Tag Archives: Zohar

Işığın Çalışması İçin Bir Yer Hazırla

Soru: Kabala çalışan bir kişinin kalbinde bir yer açmak zorunda olduğu yazıyor. Burada neden bahsediyor, içsel bir çalışma metodundan mı?

Cevap: Zohar çalışırken kalbimizde Islah eden Işığın çalışmaya başlayacağı bir yer açmak için endişelenmeliyiz. Işığın üzerinde işleyeceği mataryeli hazırlamalıyım. İçimde olan şey şu an kötü ve kaynağa, iyiliğe geri mi dönmesi gerekiyor?

Işık için boş bir alan (kırılmanın, kötülüğün olduğu yer) hazırlamalıyım ki Işık bunun tamamını iyiliğe çevirsin. Bu yüzden önce farkına varmalıyım: Kötülüğün olduğu bu bölge içimde nerede ve bu ne anlama geliyor? Ve iyiliğe dönüştürülecek ne demek? Bu koşul Işığın eylemine benzer olmalı çünkü diğer türlü Işık bunu yapmaz.

Eğer arzularım, niyetlerim ve beklentilerim Işığın yaptığıyla örtüşmüyorsa o zaman beni etkilemez. O sadece gerçek arzuma, doğru talebe cevaben beni etkiler. Bu yüzden ne bakımdan kötü olduğumu (kendi fikrime göre) anlamalıyım ve kötü nosyonumu Yaratan’ın (Işık) nosyonuna benzer hale getirmek için onu değiştirmeliyim. Yaratan’a göre kötülük komşunun zararına düşündüğün ve diğerlerinden nefret ettiğin egoist bir eylem. Seni ıslah etmesi için Işığı arzulamalısın ve seni ihsan etmeye, komşuna sevgi duymaya ve diğerleriyle bir bağ kurmaya getirmesini istemelisin.

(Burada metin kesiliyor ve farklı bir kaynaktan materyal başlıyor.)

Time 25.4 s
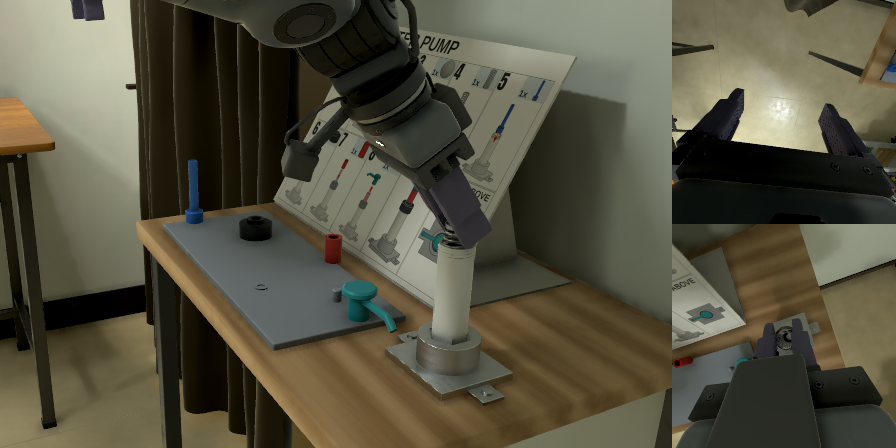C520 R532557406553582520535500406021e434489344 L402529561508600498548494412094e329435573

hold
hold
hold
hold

Eğer şimdiki koşulumu kötü olarak tanımlarsam ve hangi koşulu iyi olarak gördüğümü ve birinden diğerine değişimin tam olarak Işığın yapması gerekenle örtüştüğünü kavrarsam, o zaman Işık bunu yapar. Ancak hala kötülüğün ve iyiliğin ne olduğuna ve Işığın içimde ne gibi bir değişim gerçekleştirmesi gerektiğine dair çok iyi bir anlayışa sahip değilsem o zaman hiçbirşey yapmaz! Işığı bunu yapmaya mecbur etmeliyim! Bu değişimi “Oğullarım beni yendi!” dizesini icra edecek kadar çok istemeliyim. Beni ıslah etmesi için O’nu zorlamalıyım. O’na “Bunu yapmalısın! Bana bunu söz vermiştin!” demeliyim. Arzum hedefi tam olarak vurmalı.

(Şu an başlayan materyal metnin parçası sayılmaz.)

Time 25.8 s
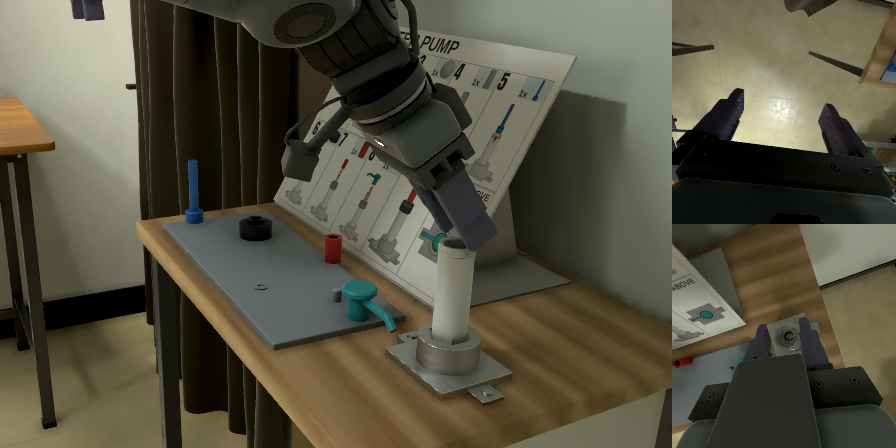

Bu, çalışma esnasında ve öncesinde, hazırlık esnasında yapmak zorunda olduğumuz şeyin açıklaması. Bunun üzerine ıslah çok hızlı gerçekleşir.

– 03/08/10 tarihli Günlük Kabala Dersinin (Zohar) ikinci kısmından alıntıdır

BİRLEŞİN VE KEŞFEDİN!

Soru: “Zohar kitabını öğrenebilmemiz ancak birlikteliğe arzulu olmamıza bağlı” derken neyi kastediyorsun? Bunu nasıl oluşturabilir ya da hissedebiliriz?

Cevap:  Islah ancak tüm arzuların birleşmesi koşuluna bağlıdır. Birbirlerinden uzaklaşmış arzularda biz ancak kendi gerçekliğimizi, bu dünyayı hissedebiliyoruz. Birlikte arzularımızı birleştirdiğimizde “Ruhani Dünya” denilen realiteyi hissedeceğiz. Herşey oldukça basit ve kolay, herşey arzuların birleşmesi ya da birleşmemesine koşullu.

Şu anda hissettiğin realite, arzularımızın ayrık ve her birinin sadece kendini düşünüyor olmasından bu şekilde, senin küçücük arzun yalnız kendi çıkarına yönelik, sen sadece sana verileni hissedebiliyorsun. Işığı hissediyorsun ancak arzunun içinde bu Işık sana hiçlik gibi görünüyor, şu an gördüğün gibi. Farklı görmeyi arzuluyorsun ancak bu dünyevi isteklerinle, ıslah sonuna gelmeden yapabileceğin birşey yok.

Bizler yaşadığımızı ancak dünyevi isteklerimiz ifşa olduğunda hissedebiliyoruz. Bu şekilde

isteklerimiz büyüyorlar ve sonrada yok olduklarında öldüğümüzü hissediyoruz. Sonra o tekrar canlanıyor ve tekrar ölüyor, sanki kullanılması için uyarır ve saklanır. Ancak Ruhani seviyeden gelen ve ”Kalpteki Nokta” denen bir başka arzu daha var ki onu diğer arzularımızla birleştirebiliriz.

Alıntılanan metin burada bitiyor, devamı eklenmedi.